Уничтоженный Иван Иванович беспрекословно позволил лакею вытащить себя из кареты, машинально подал руку даме и побрел с нею по широким ступеням лестницы.
Удар в колокольчик вызвал всех служителей со свечами и без свечей. Окруженные ими, Долевская и Росников вступили в переднюю, там первая оставила на руках лакея свой плащ, а Иван Иванович чужую шляпу и шубу.
Затем Долевская вошла в огромную залу. Иван Иванович бессознательно последовал за нею.
Долевская сбросила с себя домино… О, какою прелестною явилась она в своем голубом шелковом платье! Как роскошно выказался ее высокий стан! Как обнаружились ее круглые атласистые плечи! Какими розами алели ее снежные щеки, согретые и раздраженные долгим прикосновением маски!
Растерявшись еще более при виде таких несравненных прелестей, Иван Иванович собирался уже бежать, как Долевская, не обращая по-прежнему ни малейшего на него внимания, точно как будто вовсе не было его в зале, позвала служанку.
– Проводи меня, Верочка, в спальную, – сказала она, – я так устала, что едва держусь на ногах.

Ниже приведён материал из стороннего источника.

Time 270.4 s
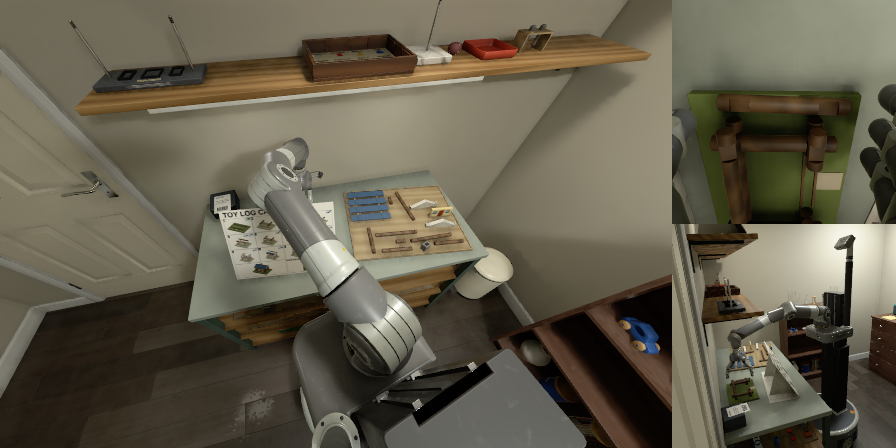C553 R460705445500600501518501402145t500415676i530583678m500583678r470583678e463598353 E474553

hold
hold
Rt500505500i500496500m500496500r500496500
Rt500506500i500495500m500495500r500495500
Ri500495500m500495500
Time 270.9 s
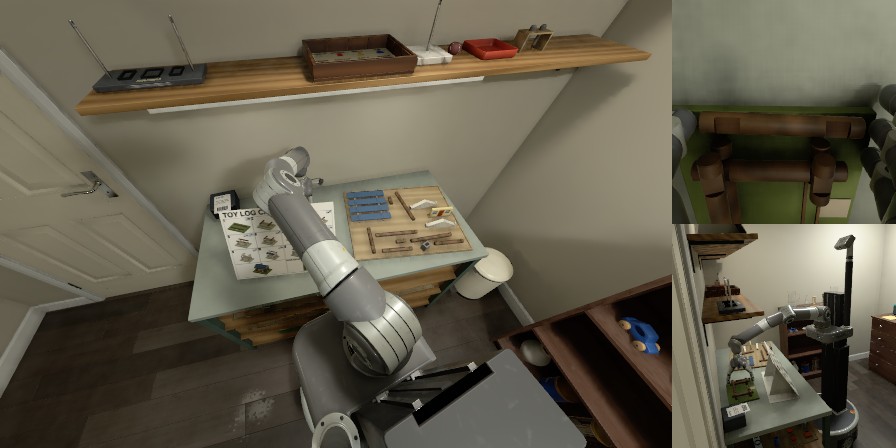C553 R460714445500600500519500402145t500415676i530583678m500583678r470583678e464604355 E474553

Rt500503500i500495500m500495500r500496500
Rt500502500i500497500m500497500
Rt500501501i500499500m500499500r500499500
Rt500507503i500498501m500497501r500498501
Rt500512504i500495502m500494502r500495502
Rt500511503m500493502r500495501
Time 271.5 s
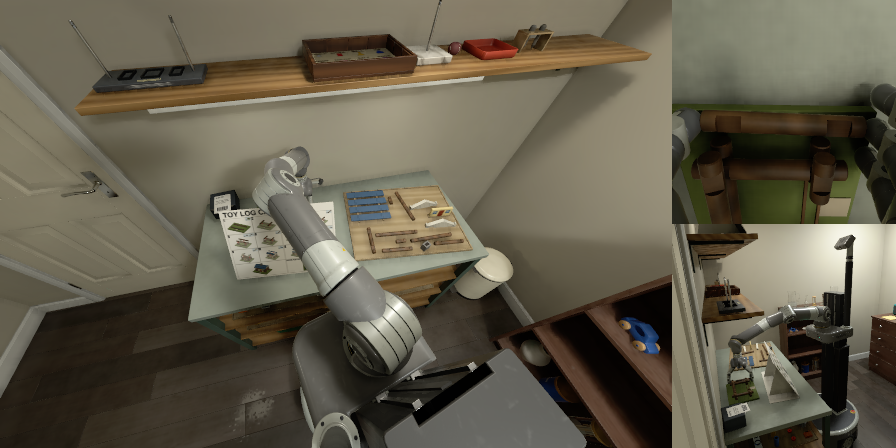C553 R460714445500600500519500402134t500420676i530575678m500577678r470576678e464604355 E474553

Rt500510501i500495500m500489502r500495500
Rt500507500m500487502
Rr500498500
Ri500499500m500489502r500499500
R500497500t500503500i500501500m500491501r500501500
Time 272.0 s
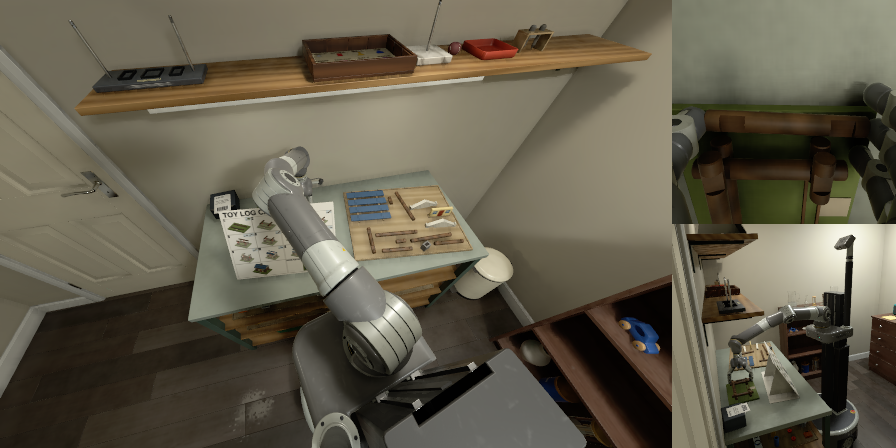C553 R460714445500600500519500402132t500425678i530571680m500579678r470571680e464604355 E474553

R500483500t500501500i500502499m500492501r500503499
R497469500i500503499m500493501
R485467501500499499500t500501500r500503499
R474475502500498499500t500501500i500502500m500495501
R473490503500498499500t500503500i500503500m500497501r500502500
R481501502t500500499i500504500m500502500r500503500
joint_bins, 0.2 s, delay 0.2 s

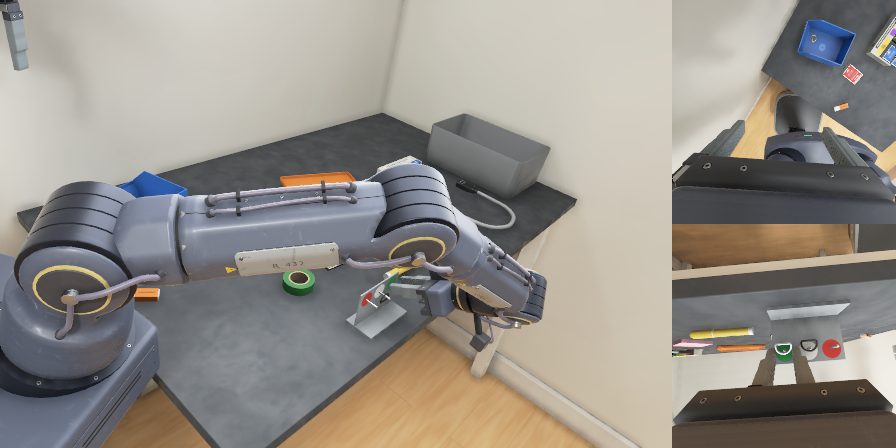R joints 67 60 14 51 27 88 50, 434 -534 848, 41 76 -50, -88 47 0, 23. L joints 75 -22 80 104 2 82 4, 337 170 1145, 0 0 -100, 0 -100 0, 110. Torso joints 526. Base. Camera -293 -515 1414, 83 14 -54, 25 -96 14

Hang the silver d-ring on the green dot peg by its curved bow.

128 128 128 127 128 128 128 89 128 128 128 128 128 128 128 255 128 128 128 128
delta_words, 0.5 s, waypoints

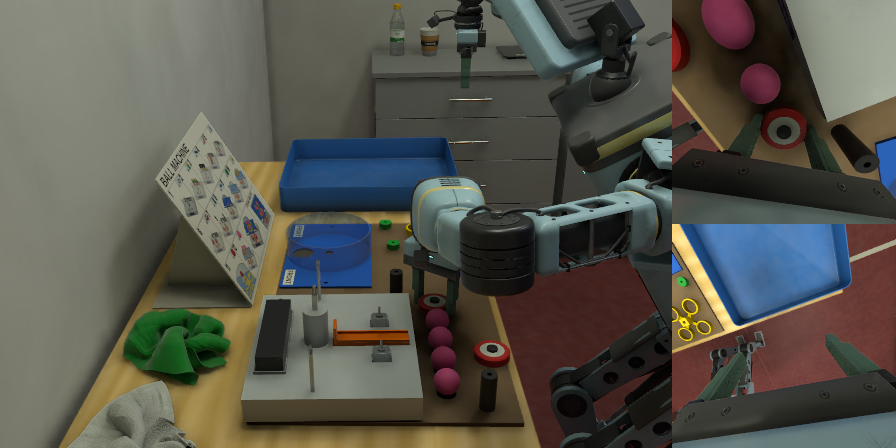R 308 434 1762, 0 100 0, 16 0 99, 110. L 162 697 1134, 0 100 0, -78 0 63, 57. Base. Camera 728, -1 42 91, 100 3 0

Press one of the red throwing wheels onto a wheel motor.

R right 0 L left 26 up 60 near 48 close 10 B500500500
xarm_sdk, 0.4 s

Когда Долевская и горничная вышли чрез боковые двери из залы, Иван Иванович бросил дикий взгляд на лакея, ожидавшего в передней, с разинутым ртом, приказаний. «Этот человек, – думал он, – принимает меня за своего барина, стало быть, Долевского нет дома. Чтоб избежать огласки, надобно мне отыскать другой выход и потихоньку юркнуть восвояси». С этою целью Иван Иванович пошел вдоль залы к противоположным дверям. Служитель, в котором по одутловатому лицу и пестрой жилетке, украшенной массивною цепочкою, не трудно было узнать камердинера, торопливо обогнал его со свечою и начал отворять перед ним одну за другою двери в смежные комнаты. Следуя за ним, Росников попал сначала в богато убранную гостиную, после в столовую и, наконец, в круглый кабинет, обставленный широкими диванами в турецком вкусе.
Камердинер зажег стоявшую на столе бронзовую лампу, выдвинул боковой ящик из врезанного в стену шкафа и достал оттуда персидский халат, кашмировые туфли, пуховый шейный платок и шелковый, с радужными полосками по плюшевому фону, колпак, подобный тем, какие носят неаполитанские рыбаки. Тщательно разложив все это на оттомане, спросил он Ивана Ивановича: «Угодно ли раздеваться?»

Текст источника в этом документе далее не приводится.